Studies reveal subtle ethnic differences in inherited Parkinson's

25 November 2009

Two of the largest ever genetic studies, published last week in the journal Nature Genetics, have unearthed subtle ethnic differences in the genetic basis of Parkinson's.

The first study compared the DNA of people with and without Parkinson's in a Japanese population.

The second study, in the United States, focused on people of European heritage.

Changes in 3 key genes increased the risk of developing Parkinson's in both Japanese and European populations. But the researchers also identified genes that are exclusive to each group.

What the researchers did

Researchers at Japan's Kobe University analysed the genes of 2,011 people with Parkinson's and 18,381 others without the condition.

They found that people with Parkinson's had changes in 4 genes: 2 new genes PARK16 and BST1, and 2 previously identified genes SNCA and LRRK2.
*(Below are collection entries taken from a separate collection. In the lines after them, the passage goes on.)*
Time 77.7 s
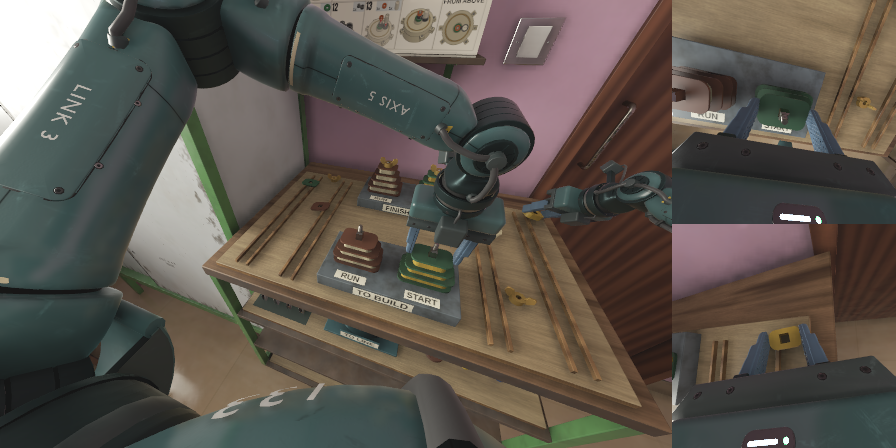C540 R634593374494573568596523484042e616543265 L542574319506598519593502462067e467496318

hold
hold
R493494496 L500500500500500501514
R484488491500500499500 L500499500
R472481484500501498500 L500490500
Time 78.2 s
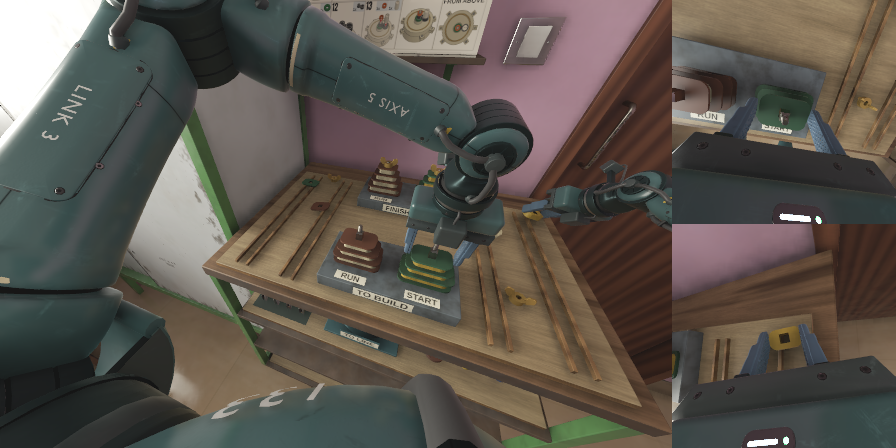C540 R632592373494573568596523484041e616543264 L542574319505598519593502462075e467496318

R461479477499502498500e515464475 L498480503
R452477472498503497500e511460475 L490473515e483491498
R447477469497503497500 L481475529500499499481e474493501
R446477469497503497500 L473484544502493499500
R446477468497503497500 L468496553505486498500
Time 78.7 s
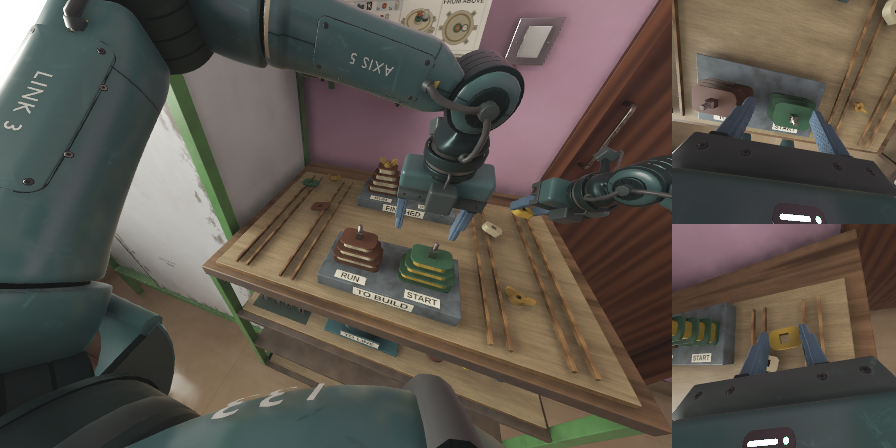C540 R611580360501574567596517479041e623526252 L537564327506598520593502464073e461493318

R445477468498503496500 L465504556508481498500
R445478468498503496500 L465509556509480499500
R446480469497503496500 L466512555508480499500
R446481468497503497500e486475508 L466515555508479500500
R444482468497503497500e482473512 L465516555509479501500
Researchers at the National Institute of Health in the United States compared the genes of 1,713 people with Parkinson's, to 3,361 without the condition. The most common risk genes for Parkinson's were SNCA and MAPT in people of European ancestry.

When the teams compared their data they found that both populations share mutations in PARK16, SNCA and LRRK2. But changes in the BST1 gene were only found in the ethnic Japanese population, and MAPT mutations were exclusive to Europeans.

What this means

Dr Kieran Breen, our Director of Research and Development, said:

"This fascinating research shows that there are some ethnic differences in the genetics of Parkinson's.

"It's fantastic to see international collaboration between research teams leading to new insights into genetics.

"Understanding the role of inherited genes in Parkinson's will help us to develop treatments that may delay, or even prevent, the development of the condition."